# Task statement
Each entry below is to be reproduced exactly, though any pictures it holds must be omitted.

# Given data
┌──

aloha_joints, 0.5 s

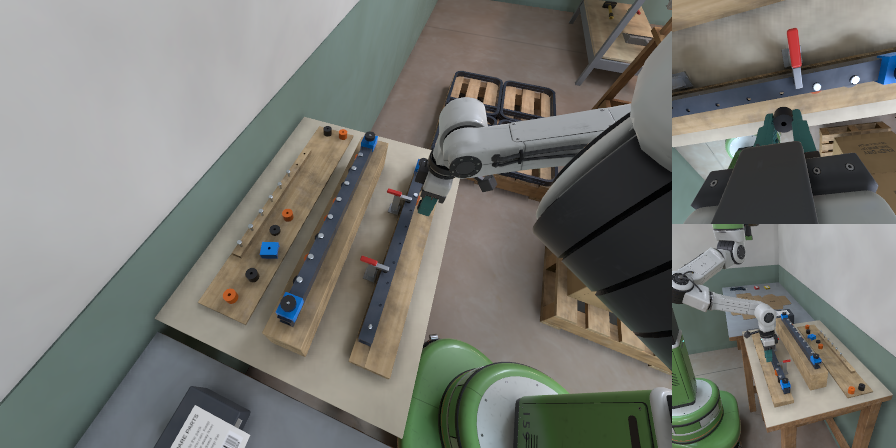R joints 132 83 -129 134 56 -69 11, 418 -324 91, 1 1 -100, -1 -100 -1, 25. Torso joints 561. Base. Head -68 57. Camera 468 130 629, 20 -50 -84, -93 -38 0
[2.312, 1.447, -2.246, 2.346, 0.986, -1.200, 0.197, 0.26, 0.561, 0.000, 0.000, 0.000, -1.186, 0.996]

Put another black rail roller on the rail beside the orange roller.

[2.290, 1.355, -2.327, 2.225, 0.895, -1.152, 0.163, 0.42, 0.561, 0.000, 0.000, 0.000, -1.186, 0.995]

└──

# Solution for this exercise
aloha_joints, 0.5 s

R joints 132 83 -129 134 56 -69 11, 418 -324 91, 1 1 -100, -1 -100 -1, 25. Torso joints 561. Base. Head -68 57. Camera 468 130 629, 20 -50 -84, -93 -38 0
[2.312, 1.447, -2.246, 2.346, 0.986, -1.200, 0.197, 0.26, 0.561, 0.000, 0.000, 0.000, -1.186, 0.996]

Put another black rail roller on the rail beside the orange roller.

[2.290, 1.355, -2.327, 2.225, 0.895, -1.152, 0.163, 0.42, 0.561, 0.000, 0.000, 0.000, -1.186, 0.995]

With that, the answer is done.